Il lavoratore conveniva la società datrice avanti il Tribunale di Ivrea per sentir dichiarare l’invalidità del licenziamento intimatogli il 2/10/2019 per superamento del periodo di comporto, con le conseguenze, in via principale, di cui al comma 1 dell’art. 18 della legge n. 300/1970, ovvero, in subordine, di cui ai commi 4 e 7 dello stesso art. 18, ovvero ancora, in estremo subordine, di cui al comma 6 del medesimo disposto (Corte d’Appello di Torino, Sez. Lavoro, Sentenza n. 604/2021 del 03/11/2021 RG n. 375/2021)

Il Tribunale dichiarava la nullità del licenziamento in quanto discriminatorio e condannava la datrice a reintegrare il ricorrente nel posto di lavoro e a corrispondergli un’indennità risarcitoria commisurata all’ultima retribuzione globale di fatto per il periodo compreso fra la data del licenziamento e l’effettiva reintegra, nonché a rifondergli le spese di lite.

La società propone opposizione che viene respinta dal Tribunale di Ivrea.

Avverso detta sentenza la medesima società propone reclamo in appello.

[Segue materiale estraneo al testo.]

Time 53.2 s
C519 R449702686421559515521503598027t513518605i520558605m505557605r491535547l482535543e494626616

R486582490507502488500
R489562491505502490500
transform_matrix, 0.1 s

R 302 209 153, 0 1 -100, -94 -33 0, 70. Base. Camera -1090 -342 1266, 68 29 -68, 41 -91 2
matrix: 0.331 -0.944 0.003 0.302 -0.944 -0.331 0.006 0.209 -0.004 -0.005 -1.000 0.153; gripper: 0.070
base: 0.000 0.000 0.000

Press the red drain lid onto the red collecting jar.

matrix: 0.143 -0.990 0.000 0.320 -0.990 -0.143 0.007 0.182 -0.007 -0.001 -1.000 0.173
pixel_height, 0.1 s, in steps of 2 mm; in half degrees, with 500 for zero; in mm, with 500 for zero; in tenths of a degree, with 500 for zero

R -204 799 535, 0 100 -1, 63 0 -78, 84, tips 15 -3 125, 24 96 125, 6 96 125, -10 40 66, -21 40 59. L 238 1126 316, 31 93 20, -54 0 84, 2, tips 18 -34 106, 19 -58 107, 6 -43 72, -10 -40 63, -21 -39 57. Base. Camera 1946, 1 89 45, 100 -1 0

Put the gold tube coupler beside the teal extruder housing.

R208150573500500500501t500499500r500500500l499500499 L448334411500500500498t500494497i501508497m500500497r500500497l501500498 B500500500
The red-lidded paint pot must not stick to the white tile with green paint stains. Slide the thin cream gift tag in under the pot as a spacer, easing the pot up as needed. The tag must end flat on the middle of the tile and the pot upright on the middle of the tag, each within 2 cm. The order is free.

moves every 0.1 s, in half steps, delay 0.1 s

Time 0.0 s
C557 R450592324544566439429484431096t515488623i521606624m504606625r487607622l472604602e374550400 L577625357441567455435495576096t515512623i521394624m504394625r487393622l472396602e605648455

Il Tribunale ha accolto il ricorso, affermando la natura discriminatoria del licenziamento considerando:

1. L’applicazione del medesimo periodo di comporto tanto ai lavoratori normodotati quanto a quelli disabili costituisce discriminazione indiretta, atteso che i lavoratori disabili sono maggiormente esposti al rischio di contrarre patologie causalmente collegate con la loro disabilità;

2. L’assenza del lavoratore dall”11 al 14 gennaio 2018 è stata determinata dall’adenoma alla prostata con la conseguenza che tale periodo non poteva essere considerato ai fini del comporto in quanto l’assenza era eziologicamente connessa all’accertata disabilità;

3. La circostanza che il datore di lavoro non conosca la diagnosi è irrilevante poiché la discriminazione prescinde dall’intento soggettivo;

4. Parimenti l’impossibilità per il datore di lavoro di differenziare le diverse giornate di assenza è ininfluente poiché il diritto anti discriminatorio non agisce in ottica sanzionatoria bensì protettiva;

5. Né può imporsi al lavoratore l’onere di comunicare quando l’assenza sia connessa allo stato di disabilità poiché ciò riduce in via interpretativa le tutele riconosciute dall’ordinamento al lavoratore disabile;

6. La presenza di plurime disposizioni in tema di comporto, con periodi diversificati in ragione della gravità della patologia non esclude la discriminazione poiché il lavoratore non si è potuto giovare di alcune di tali disposizioni;

7. Da ultimo non vi è prova che l’espunzione dal periodo di comporto dei giorni di assenza legati all’accertata disabilità ecceda il canone della ragionevolezza degli accomodamenti che il datore di lavoro è tenuto ad adottare posto che la società non ha trovato che detta neutralizzazione delle assenze si sarebbe tradotta in un costo economico o organizzativo sproporzionato.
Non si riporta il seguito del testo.